Desde arriba, Augusto tuvo por primera vez conciencia de la situación. Tras la silla en la que él había estado sentado había tres filas más, ocupadas por los profesores. Un par de metros más allá, otras cinco o seis hileras en las que estaban sentados chicos y chicas de diecisiete o dieciocho años, seguramente los graduados y próximos universitarios. Tras otro espacio vacío, una aglomeración de personas, unas sentadas y otras de pie, seguramente familiares. En los laterales se veían pequeños jugando en el suelo, madres paseando cochecitos de niños y adolescentes que extendían sus desgalichados cuerpos en suelos y espalderas.

Augusto oyó su nombre completo y escuchó leer a la Directora:

–… Doctor Honoris Causa por las Universidades Complutense de Madrid, Bellaterra de Barcelona, Lovaina de Francia y Milán de Italia… numerosos premios concedidos por las más prestigiosas… diecinueve libros publicados… cuantiosas colaboraciones en revistas, estudios…
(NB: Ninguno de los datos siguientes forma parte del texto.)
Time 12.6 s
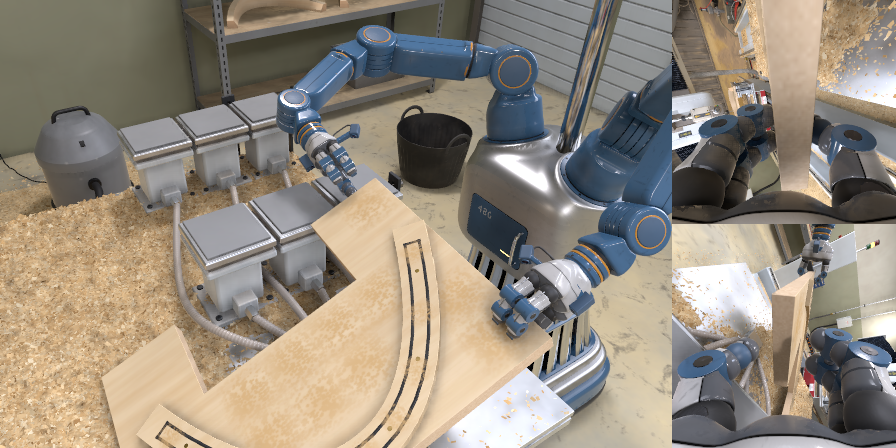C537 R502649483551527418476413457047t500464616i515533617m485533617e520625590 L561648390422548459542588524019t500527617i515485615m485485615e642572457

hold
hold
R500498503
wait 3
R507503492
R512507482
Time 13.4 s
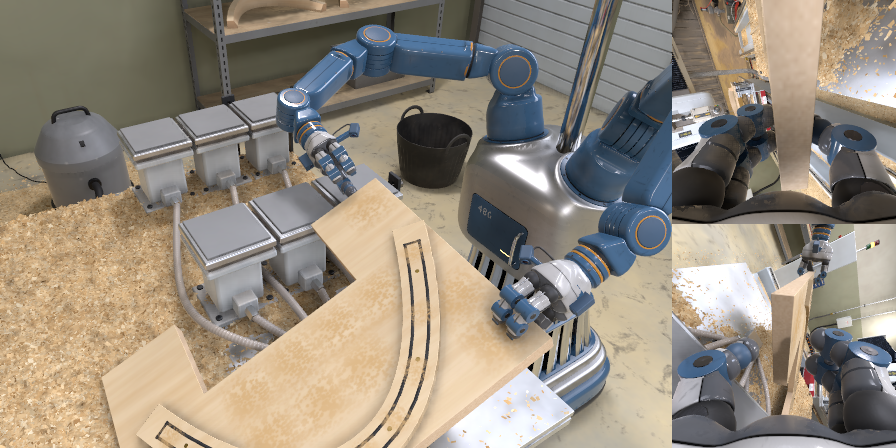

Mientras la mujer leía su curriculum, tan fuera de lugar en ese ambiente, Augusto observó con atención a los graduados. Vestían de fiesta, ellos trajes oscuros con camisas blancas y corbatas de colores, y ellas vestidos con tirantes y blusas vaporosas que desafiaban la hora y el frío del lugar. Cayó en la cuenta entonces de lo absurdo de su conferencia, en ese intento inútil por jugar con categorías irreconciliables por el puro placer de demostrar su ingenio y su cercanía a una generación que nada tenía que ver con la suya. Allí, entre esos rostros aburridos, estaba su sobrino-nieto, al que apenas conocía. Por delante de todos aquellos chicos aparecía un horizonte lejano, una vida que él había dejado ya atrás. Trató de no juzgarlos. Después de todo, si alguien tenía culpa de algo, no eran ellos, sino sus padres, sus tíos y abuelos. Él mismo.

Acabada la presentación, Augusto se acercó al micrófono. Habló con una mano en el bolsillo de la chaqueta, mientras estrujaba unas hojas que no servían para nada.

Cuando bajó del escenario no recordó siquiera qué les había dicho. Oyó aplausos corteses y supuso que les habría hablado de la vida fugaz, de sus sueños de estudiante, del futuro… Cosas así, cosas para las que solo se necesitaba tener 78 años. Posiblemente su intervención no habría llegado a los cuatro minutos. Notó el rostro de satisfacción de la Directora tras contemplar el reloj, bajó la escalera, tomó su cartera y se despidió con un gesto. El Jefe de estudios se levantó para acompañarle:

–Me ha gustado lo que les ha dicho a esos chicos. Muchos lo olvidarán pero quizá alguno lo recuerde siempre.

–Gracias. El tiempo lo dirá… No se preocupe, por favor. Encontraré la salida y buscaré un taxi. Además, hace buen día para pasear.

Se despidieron a la puerta de aquel frío gimnasio. Tenía ganas de sentir el sol en la piel. Y de apearse de un mundo que ya no era el suyo.